Well, I went back to work after being off for 13 weeks. It was one of the hardest things I've had to do on this journey of grief.
It was at work where I found out something was wrong with my precious baby. I had a very busy morning, it was around lunch time that I began to notice that my baby wasn't moving. I thought to myself, "I've been running around I need to sit and eat lunch." So, I did. And NOTHING, no movement, no kicks. Then after a few minutes, I mention it to my coworker who is also pregnant. I work at a hospital, so she borrows the doppler from the Adult ED. We go into an empty room and begin to check for fetal heart tones. I tell her to go first, it's there, thump...thump... 140 beats per minute. Now it's my turn, I lay down on the cart and NOTHING. Then I shift around the cart and again nothing.
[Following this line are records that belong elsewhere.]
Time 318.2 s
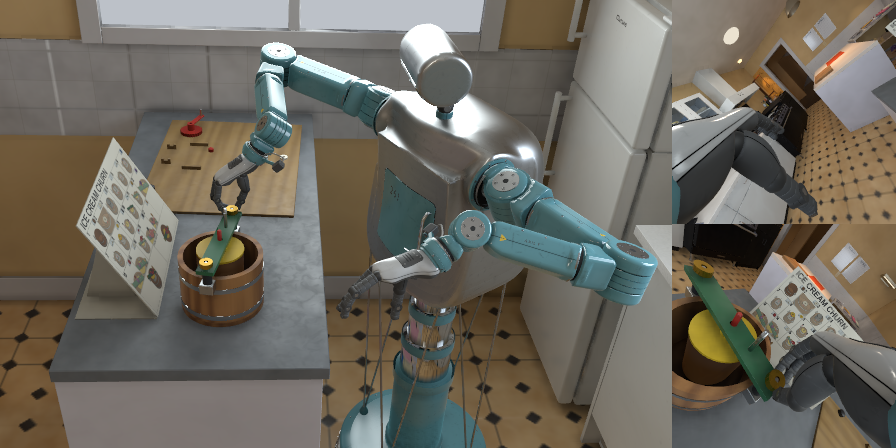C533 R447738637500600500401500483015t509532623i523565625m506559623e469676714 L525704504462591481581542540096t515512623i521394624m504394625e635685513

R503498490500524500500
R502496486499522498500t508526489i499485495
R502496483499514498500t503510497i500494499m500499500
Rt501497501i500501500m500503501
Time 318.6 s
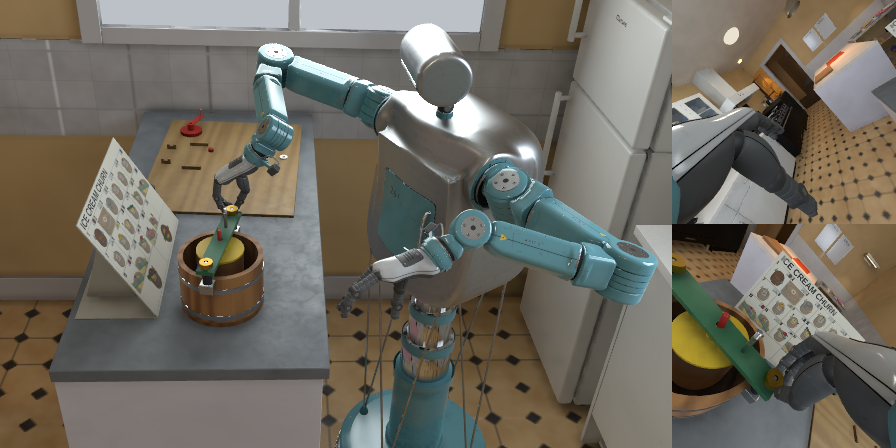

We have another nurse check with us and nothing. As I was laying there on the cart, it did not occur to me that my baby didn't have a heart beat I thought it was due to our old dopplers. I get up from the cart, I'm relatively calm. I walk into the break room and call my OB, her nurse tells me to come into the office. Gosh, I don't think I can continue. I can't do this right now. It's a painful trip down misery lane.
The point is, going back to work was very hard. My body was flooded with all of these memories. And yes, the pregnant coworker was there, 33 weeks pregnant. Just a week more than I was when Ethan died. I look at her and think, "Did I look that big and happy". I just want to be there. I never got to be there, 33 weeks pregnant. No, my bliss abruptly ended with immense heartache and a dead baby. You never think you're going to be there, here in our situation. But, it happens. Everyday. It. Happens.